Detroit, along with other cities in the Midwestern United States, is often described with a narrative of post-industrial dystopia and urban collapse. Alexis Madrigal in The Atlantic says “there are lots of places where the apocalypse has already happened,” and cites Detroit as one of these places. [1] Madrigal’s article reproduces a dehumanizing, ableist and racist trope about Detroit when the author compares drug users in Detroit to zombies, reproducing a post-apocalyptic vision of the city that depicts residents as subhuman and devoid of agency, or even thought. In contrast, Jamilah King sets the scene by saying that “Detroit… is famously associated with the collapse of U.S. manufacturing” and “the downfall of Detroit’s economy is legendary” and then shows how residents are responding by creating community based mesh networks. [2] Community based organizations such as Allied Media Projects see a vision of the future in Detroit which is demonstrated by the kind of imagination involved in the Octavia Butler session at the 2012 Allied Media Conference which looks to her science fiction writing as an inspiration for creating new forms of social movement and new forms of living. While digital technology has played a large role in furthering economic inequality along traditional colonial lines of race, gender and sexuality and groups like Allied Media Projects are developing new forms of knowledge and collaboration based on the knowledge of affected communities.

On a sweltering hot Detroit afternoon at the 2012 Allied Media Conference black feminist scholar of time and space travel Alexis Pauline Gumbs said “I have a vision of a post-digital future where the kind of communication we have today with cell phones and internet seems like an ancient relic… And a memory that supports this vision is that my ancestors could communicate telepathically.” [3] From the temporary shutdown of ThePirateBay.org and Wikileaks.org at the DNS level to the shutdown of cell phone communications to prevent protests in Egypt and San Francisco, corporate communications infrastructures are obsolete for resistant communities. In contrast, people in resistance are imagining and creating new post-digital futures.

The Digital as Worldview

Digital technology is the basis for a worldview or an epistemology often referred to as “the digital” which is imbricated with western logics. To imagine and work towards post-digital networks is to participate in a decolonization of technology via a decolonization of the network and to imagine possibilities which both precede and follow the digital. My intervention into media studies is to make a trans of color critique, taking inspiration from the queer of color critique of authors such as Jose Muñoz and Roderick A. Ferguson, that rejects the binary logic of the digital and looks to oppressed communities for alternative logics. Another useful example of this kind of decolonization is demonstrated by Lisa Nakamura’s writing on the labor of indigenous women to extract resources for creating technological devices.

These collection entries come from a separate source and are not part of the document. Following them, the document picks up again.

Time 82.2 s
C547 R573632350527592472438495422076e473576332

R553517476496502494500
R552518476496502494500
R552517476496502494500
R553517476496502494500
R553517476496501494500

Diana Taylor states in The Archive and the Repertoire how rigid binary gender categories were a construction of colonists used to control populations, saying “from the sixteenth century onward, the Spanish administration in New Spain established the casta or caste system to clearly demarcate bloodlines and racial categories produced by miscegenation… visual and performance strategies accompanied discursive ones to produce the newly racialized and gendered subjects they merely claimed to portray.” [4] Decolonization here also points to the limits of the human, as settler colonialism also uses categories such as human and non-human to identify the barriers between the colonizer and colonized.

In contrast, she describes the indigenous people of Nahua and their practice of “what Mexican anthropologist Alfredo López Austin calls ‘mythic’ thinking… that connects different social and natural processes ‘to find equivalences… in an attempt to discover… absolute congruence and a total order of the universe.” [4] Taylor names this pre-digital thinking as a kind of network saying “her nonlinear way of thinking, usually associated with the semiliterate realm of the past, ironically resembles the digital concept of networks, circuits and interconnectivity.” [5] Yet where Taylor applies the label of the digital to the concept of networks, one can also see how the kind of conceptual mapping resulting in a spiritual connection between beings and objects can also be seen as a kind of pre-digital and post-digital network.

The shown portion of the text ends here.